Review by Derrick Carter
Running Time: 2 hours 8 minutes
MPAA Rating: Not Rated
(Japanese with English subtitles)
Directed by: Takashi Miike
Written by: Takashi Miike
(based on the novel AKU NO KYOTEN by Yusuke Kishi)
Starring: Hideaki Ito, Takayuki Yamada, Mitsuru Fukikoshi, Takehiro Hira, Shota Sometani & Fumi Nikaido
BATTLE ROYALE was released in Japan in the year 2000 and instantly received a huge amount of controversy about the content (teenagers being forced to kill other teenagers). Not until the PG-13 Americanized version of BATTLE ROYALE (a.k.a. THE HUNGER GAMES) was released, did cinephiles even receive a proper release of this film. It took BATTLE ROYALE twelve long years to get a release in the USA. Sure, there were other ways of seeing it (Region Free DVDs or Importing), but those who wanted a legit studio release would wait over a decade to see this film. Why am I going on about BATTLE ROYALE, when this review is about LESSON OF THE EVIL? Because I will very shocked if ROYALE’s fate doesn’t also mirror what eventually happens to this film (minus the Americanized PG-13 version).
Words can barely do justice to how dark, twisted, disturbing, and hideously funny this film is. The content alone will give it major controversy in the states. Since prolific filmmaker Takashi Miike is behind it, you know there’s a lot of care and effort put into it. It pays off, but it doesn’t lessen any of the total chaos unleashed in this sick film.
Hasumi is a well-liked, handsome teacher who seems to glitter in the social spotlight (as one of his fellow colleagues puts it). His students like him. His peers respect him. Overall, Hasumi seems like the perfect example that all teachers should strive to be. There’s just one little set back. Hasumi is actually a lunatic who’s systematically planning the murder of each and every one of his students. The film isn’t just about Hasumi plotting a mass murdering spree, because it interweaves different subplots involving the students and other teachers. Mature topics are addressed that could (and do) have entire features devoted to them such as abuse, bullying, and pedophilia. Taking center stage is still Hasumi as he uses each emotion and every circumstance around him to his cruel advantage. Will any of the students survive his rage or will he get away with his evil deeds?

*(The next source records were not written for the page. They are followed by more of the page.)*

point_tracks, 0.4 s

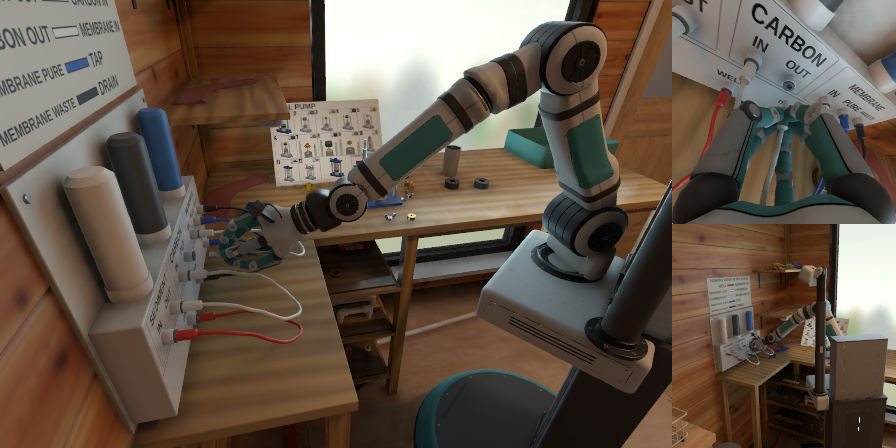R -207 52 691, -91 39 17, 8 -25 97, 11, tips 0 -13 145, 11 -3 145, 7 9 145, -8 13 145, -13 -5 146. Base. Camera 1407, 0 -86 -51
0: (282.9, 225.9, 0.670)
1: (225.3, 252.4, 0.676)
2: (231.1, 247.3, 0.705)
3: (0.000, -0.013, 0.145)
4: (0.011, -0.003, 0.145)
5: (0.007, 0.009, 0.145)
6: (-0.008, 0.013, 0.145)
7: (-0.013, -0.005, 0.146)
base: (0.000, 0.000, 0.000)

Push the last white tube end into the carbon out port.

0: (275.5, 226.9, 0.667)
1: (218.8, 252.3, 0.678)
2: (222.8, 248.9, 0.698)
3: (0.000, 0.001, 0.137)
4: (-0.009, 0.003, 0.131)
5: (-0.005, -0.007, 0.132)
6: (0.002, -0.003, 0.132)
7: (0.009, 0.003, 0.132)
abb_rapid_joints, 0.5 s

Weird is one of the many words that could be applied to this film. It’s masterfully made (as Miike does have over 90 film credits to his name) and works in far more than the sense of just a slasher film (which a lot of people have been labeling it as). This is kind of like a Japanese Cronenbergian type of film. It’s bizarre, dark, and strange all the way through, but it also is entertaining beyond belief. The violence is shocking (as should be expected since we do see students being killed with a shotgun at point-blank range). There’s plenty of blood, gore, and even a brief scene of body-horror that comes into play (which makes perfect sense in the context of the film).
One of the key things that keeps this deranged movie going is that it doesn’t completely focus on the dark side of things and manages to have some genuinely funny moments without ever losing it’s edge. One joke worked hysterically well for me, especially because it came after such a horrible scene committed on film, that I was almost dying with laughter (pun intended). The performance of Hideaki Ito brings life to this insane and very charismatic main character that, though never rooting for him, we can’t help being interested in the next step of his bloody master plan. I appreciated how the pretty guy was the complete psycho and the ugly outcast member of the faculty is actually a bit of a hero to some extent.
Miike constantly pulls the rug out from the viewer’s feet too. There were multiple moments where I thought one thing was going to happen and it was completely reversed. It the sleight of hand trick that Miike pulls off as writer/director and he does so multiple times in ways that don’t get old. The only real problem I had with LESSON OF THE EVIL comes in some unnecessary flashbacks. We don’t need to know Hasumi’s background, because the less we know about something the scarier it is. However, we are given every bit of detail involving the events in this man’s life (from a teenager onwards) that led him to this horrifying decision.
LESSON OF THE EVIL is a ballsy movie that will naturally generate controversy, but it’s also extremely well made and damn entertaining. There are moments of humor that never detract from just how twisted the whole film is. So if you’re looking for something dark, shocking, and scathingly funny, with some original thought to it also, then check out LESSON OF THE EVIL (assuming that it ever gets released in America). This is one class you’ll want to attend!